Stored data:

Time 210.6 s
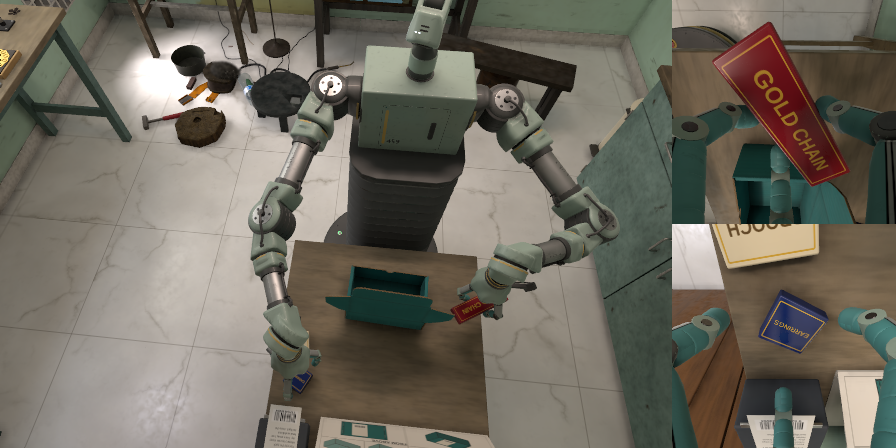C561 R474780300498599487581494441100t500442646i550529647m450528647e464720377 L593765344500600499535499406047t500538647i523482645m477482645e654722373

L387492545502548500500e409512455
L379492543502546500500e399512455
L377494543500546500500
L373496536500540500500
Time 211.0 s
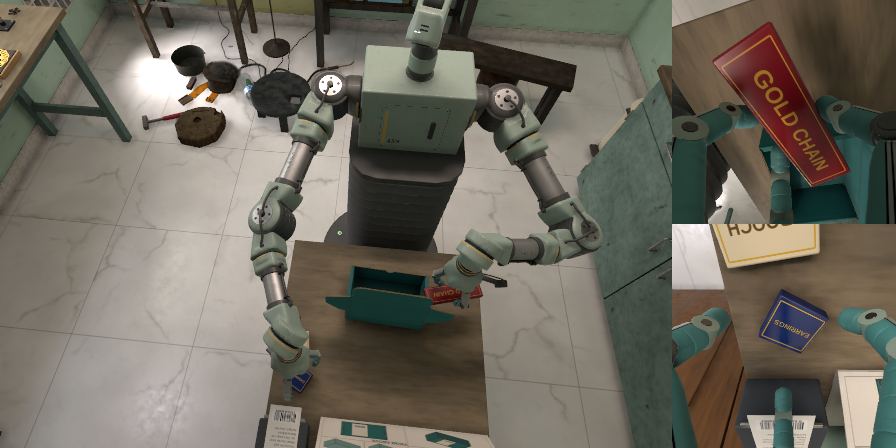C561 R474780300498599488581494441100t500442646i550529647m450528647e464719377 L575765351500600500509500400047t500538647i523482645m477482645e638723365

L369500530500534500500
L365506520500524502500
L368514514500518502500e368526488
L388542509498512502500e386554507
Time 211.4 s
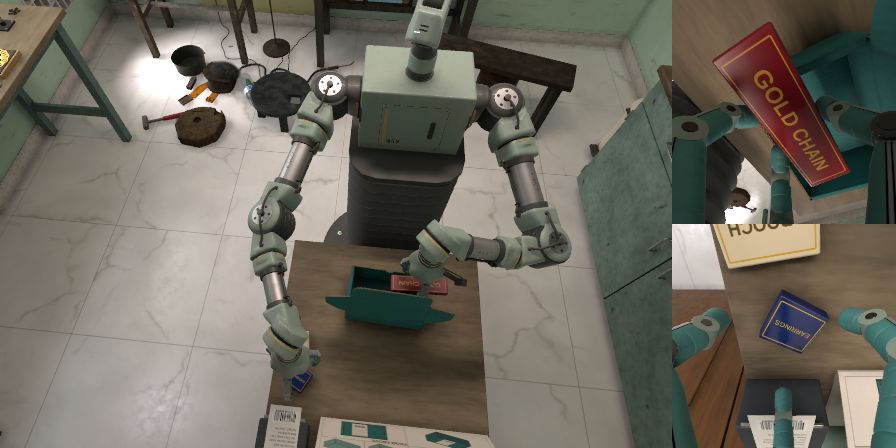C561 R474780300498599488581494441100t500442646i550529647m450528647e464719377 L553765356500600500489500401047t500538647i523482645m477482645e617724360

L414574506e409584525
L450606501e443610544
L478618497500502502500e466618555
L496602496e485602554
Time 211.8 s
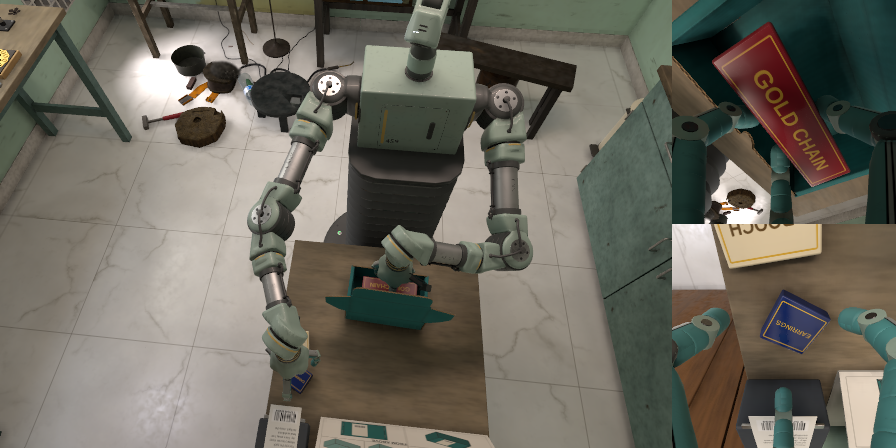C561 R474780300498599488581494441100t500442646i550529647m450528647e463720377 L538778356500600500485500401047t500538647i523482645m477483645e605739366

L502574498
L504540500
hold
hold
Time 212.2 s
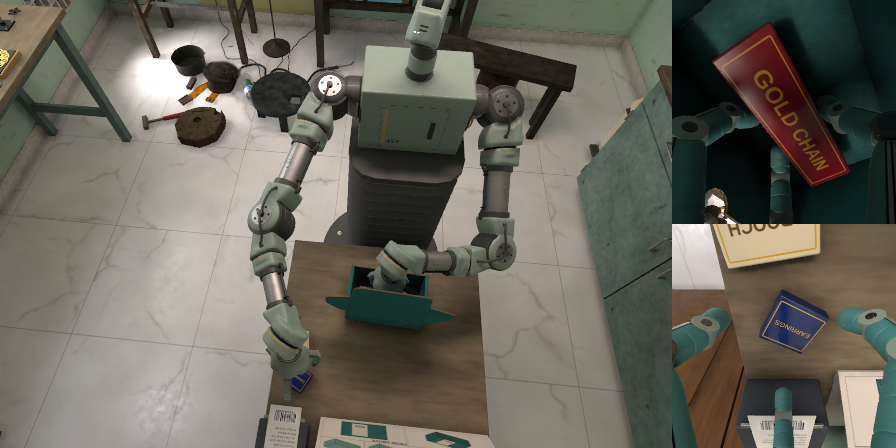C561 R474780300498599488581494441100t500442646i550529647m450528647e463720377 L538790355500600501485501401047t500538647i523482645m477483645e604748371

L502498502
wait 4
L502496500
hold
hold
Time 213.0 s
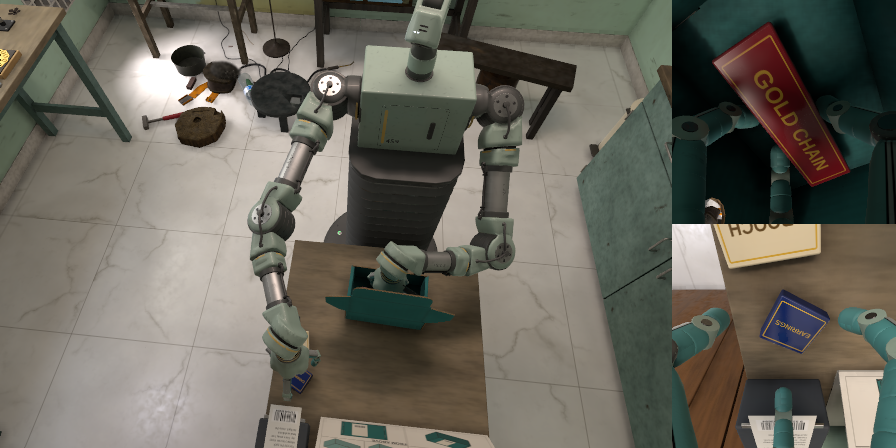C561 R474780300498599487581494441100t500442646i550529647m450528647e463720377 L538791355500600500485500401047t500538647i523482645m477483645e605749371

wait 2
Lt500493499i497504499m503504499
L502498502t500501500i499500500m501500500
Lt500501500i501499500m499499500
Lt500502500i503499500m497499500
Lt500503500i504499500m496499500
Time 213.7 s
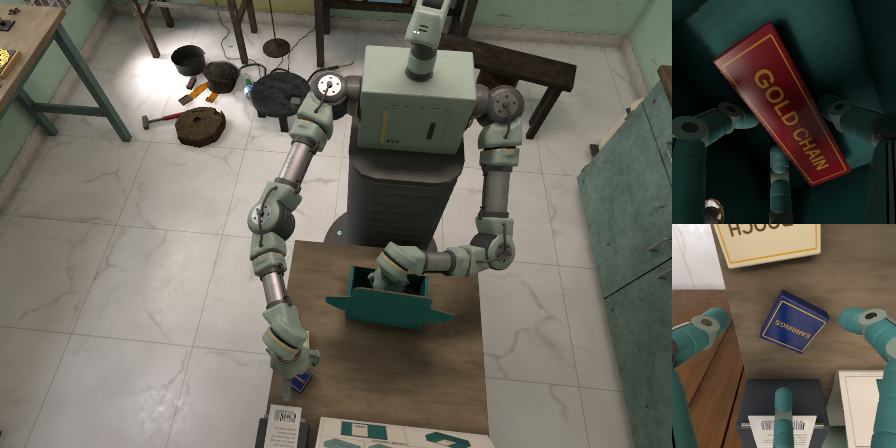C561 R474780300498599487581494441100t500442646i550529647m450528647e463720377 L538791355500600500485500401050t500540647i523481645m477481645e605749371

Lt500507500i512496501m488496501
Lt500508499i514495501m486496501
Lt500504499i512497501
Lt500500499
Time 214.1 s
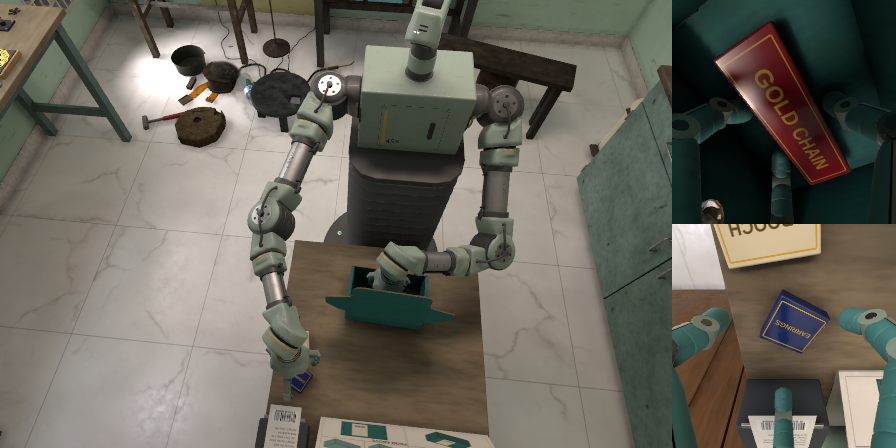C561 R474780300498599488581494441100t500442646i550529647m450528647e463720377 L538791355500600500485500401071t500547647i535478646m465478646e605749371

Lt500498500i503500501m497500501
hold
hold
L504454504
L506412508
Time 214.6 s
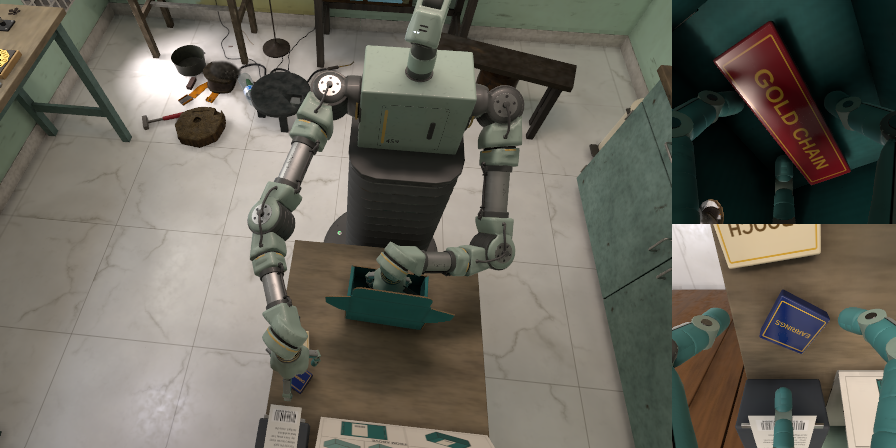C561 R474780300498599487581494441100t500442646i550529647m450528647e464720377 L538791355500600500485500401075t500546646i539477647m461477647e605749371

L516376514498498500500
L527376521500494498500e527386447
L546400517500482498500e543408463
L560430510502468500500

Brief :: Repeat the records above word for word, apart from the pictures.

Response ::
Time 210.6 s
C561 R474780300498599487581494441100t500442646i550529647m450528647e464720377 L593765344500600499535499406047t500538647i523482645m477482645e654722373

L387492545502548500500e409512455
L379492543502546500500e399512455
L377494543500546500500
L373496536500540500500
Time 211.0 s
C561 R474780300498599488581494441100t500442646i550529647m450528647e464719377 L575765351500600500509500400047t500538647i523482645m477482645e638723365

L369500530500534500500
L365506520500524502500
L368514514500518502500e368526488
L388542509498512502500e386554507
Time 211.4 s
C561 R474780300498599488581494441100t500442646i550529647m450528647e464719377 L553765356500600500489500401047t500538647i523482645m477482645e617724360

L414574506e409584525
L450606501e443610544
L478618497500502502500e466618555
L496602496e485602554
Time 211.8 s
C561 R474780300498599488581494441100t500442646i550529647m450528647e463720377 L538778356500600500485500401047t500538647i523482645m477483645e605739366

L502574498
L504540500
hold
hold
Time 212.2 s
C561 R474780300498599488581494441100t500442646i550529647m450528647e463720377 L538790355500600501485501401047t500538647i523482645m477483645e604748371

L502498502
wait 4
L502496500
hold
hold
Time 213.0 s
C561 R474780300498599487581494441100t500442646i550529647m450528647e463720377 L538791355500600500485500401047t500538647i523482645m477483645e605749371

wait 2
Lt500493499i497504499m503504499
L502498502t500501500i499500500m501500500
Lt500501500i501499500m499499500
Lt500502500i503499500m497499500
Lt500503500i504499500m496499500
Time 213.7 s
C561 R474780300498599487581494441100t500442646i550529647m450528647e463720377 L538791355500600500485500401050t500540647i523481645m477481645e605749371

Lt500507500i512496501m488496501
Lt500508499i514495501m486496501
Lt500504499i512497501
Lt500500499
Time 214.1 s
C561 R474780300498599488581494441100t500442646i550529647m450528647e463720377 L538791355500600500485500401071t500547647i535478646m465478646e605749371

Lt500498500i503500501m497500501
hold
hold
L504454504
L506412508
Time 214.6 s
C561 R474780300498599487581494441100t500442646i550529647m450528647e464720377 L538791355500600500485500401075t500546646i539477647m461477647e605749371

L516376514498498500500
L527376521500494498500e527386447
L546400517500482498500e543408463
L560430510502468500500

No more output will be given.